Le jeu de Donald Trump est de pousser chez lui la Bourse, en la concentrant auprès du fameux «1 % de la population», et de creuser l’écart avec les autres Bourses, de façon à faire des Etats-Unis le lieu le plus attirant du monde. Mais cette course à la valorisation boursière, conjuguée à la diminution du nombre d’actionnaires, est doublement risquée. La Fed va continuer à monter ses taux au moment où l’économie mondiale ralentit, du fait des batailles douanières, et une nouvelle inflation va naître aux Etats-Unis, là aussi à cause de ces batailles douanières. Pour le moment, chacun continue ses jeux de hausses et de représailles.

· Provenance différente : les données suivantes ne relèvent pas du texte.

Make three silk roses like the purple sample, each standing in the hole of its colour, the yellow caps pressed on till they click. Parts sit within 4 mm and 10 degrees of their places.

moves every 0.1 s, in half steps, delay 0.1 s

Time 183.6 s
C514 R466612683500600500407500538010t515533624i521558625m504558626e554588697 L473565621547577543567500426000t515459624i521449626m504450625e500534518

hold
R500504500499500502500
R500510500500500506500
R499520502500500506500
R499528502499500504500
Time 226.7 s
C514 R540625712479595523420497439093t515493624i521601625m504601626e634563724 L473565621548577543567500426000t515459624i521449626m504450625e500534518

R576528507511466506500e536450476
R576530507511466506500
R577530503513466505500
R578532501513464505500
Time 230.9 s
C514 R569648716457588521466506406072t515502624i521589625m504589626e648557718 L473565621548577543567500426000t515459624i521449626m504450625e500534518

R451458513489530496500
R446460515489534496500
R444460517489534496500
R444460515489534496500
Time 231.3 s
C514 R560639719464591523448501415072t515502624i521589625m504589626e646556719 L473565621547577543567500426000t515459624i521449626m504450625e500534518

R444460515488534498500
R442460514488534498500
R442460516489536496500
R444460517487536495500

En montant, la Bourse américaine domine la politique monétaire. Mais attention au retour de bâton chinois. La Chine va faire des efforts de productivité, pour moins ressentir les taxes douanières américaines. Les producteurs informatiques chinois vont partout vendre moins cher, Huawei en tête. Apple va finir par souffrir, comme Amazon, Qualcomm, Microsoft ou Facebook.

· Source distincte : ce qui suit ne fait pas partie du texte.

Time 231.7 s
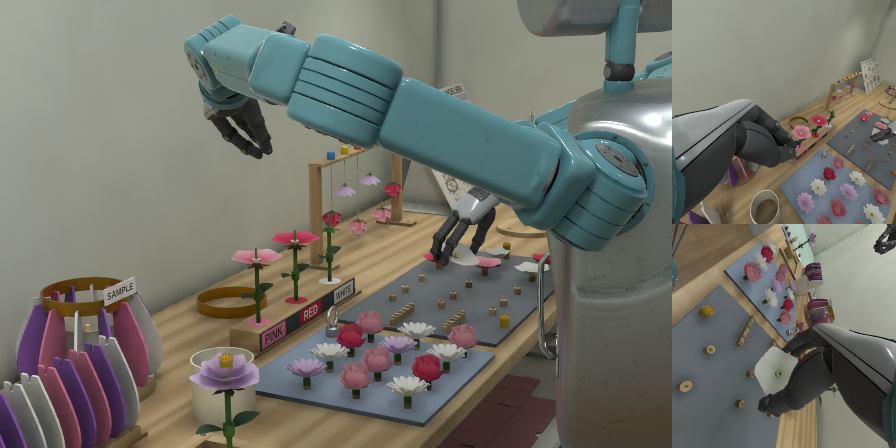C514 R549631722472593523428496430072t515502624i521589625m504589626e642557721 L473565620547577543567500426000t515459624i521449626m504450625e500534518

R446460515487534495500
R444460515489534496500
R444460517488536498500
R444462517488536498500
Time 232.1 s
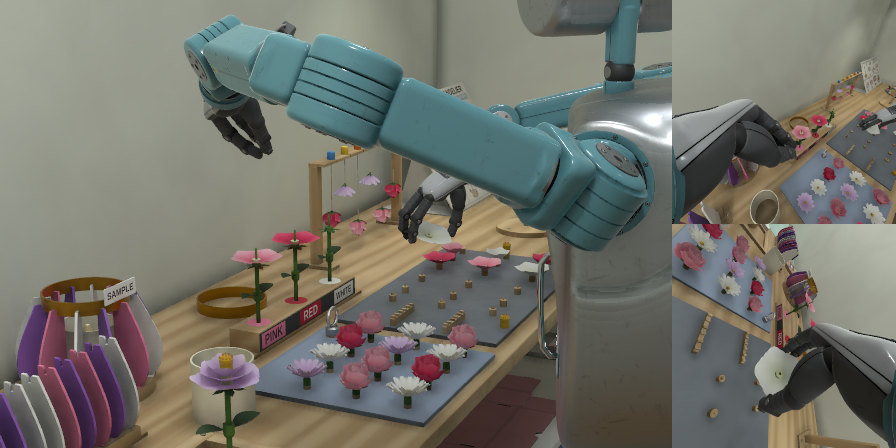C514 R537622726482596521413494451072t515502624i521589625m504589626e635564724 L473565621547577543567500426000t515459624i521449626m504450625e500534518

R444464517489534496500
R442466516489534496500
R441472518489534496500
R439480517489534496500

Alors, si les vedettes de la Bourse américaine chutent, tandis que, en retard, les salaires américains montent, et l’inflation avec, que fera Jerome Powell à la Fed ? Suivra-t-il Wall Street (et le souhait de Trump) en cessant de monter les taux, ou son mandat en les montant? Sacrée «domination boursière» !

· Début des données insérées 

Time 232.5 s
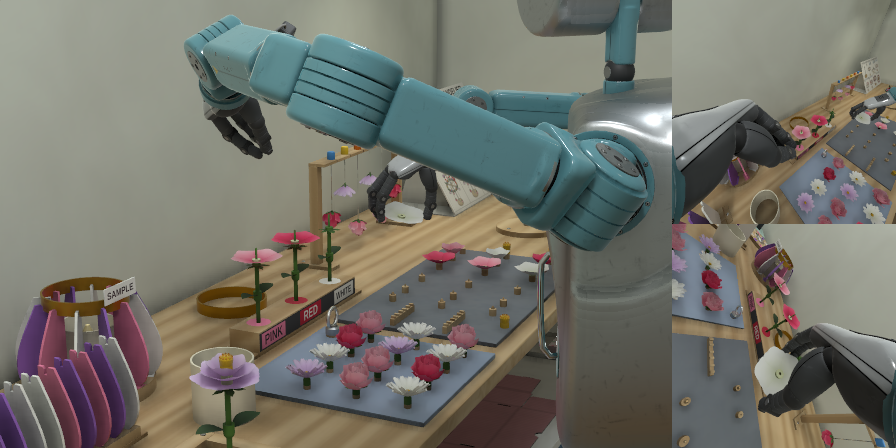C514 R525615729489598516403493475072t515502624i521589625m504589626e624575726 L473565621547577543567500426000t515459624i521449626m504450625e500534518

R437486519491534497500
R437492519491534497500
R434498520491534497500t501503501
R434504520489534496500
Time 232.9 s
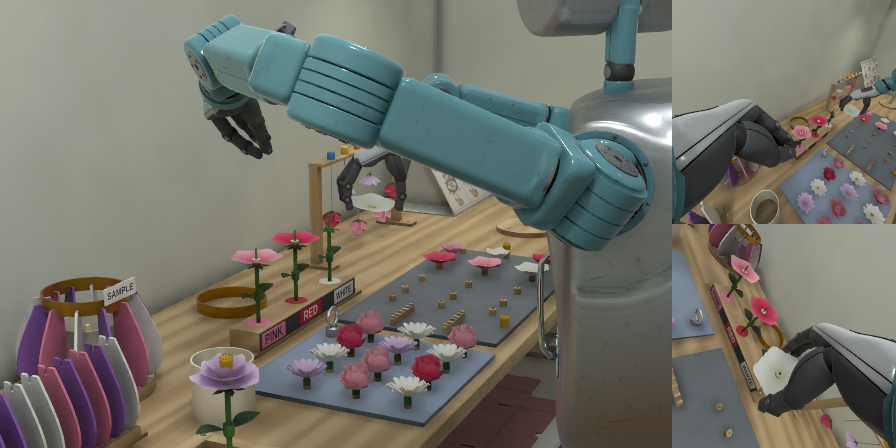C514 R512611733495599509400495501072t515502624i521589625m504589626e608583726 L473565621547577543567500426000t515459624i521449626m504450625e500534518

Jean-Paul Betbèze Professeur émérite de l’université Panthéon Assas ,  Panthéon Assas

Jean-Paul Betbèze, économiste, diplômé d’HEC, docteur d’Etat agrégé de sciences économiques. Il a commencé sa carrière dans l’enseignement en tant que professeur d’université, notamment à Paris II-Panthéon Assas à partir de 1987. Entré en 1986 comme directeur d’études au Centre de recherche pour l’étude et l’observation des conditions de vie (Credoc), il rejoint trois ans plus tard le Crédit Lyonnais comme directeur des études économiques et financières, puis en 1995, comme directeur de la stratégie. En 2003, il est promu conseiller du président et du directeur général de Crédit Agricole, puis directeur des études économiques et chef économiste. Il a crée sa propre structure de conseil en 2013. Membre du Cercle des économistes.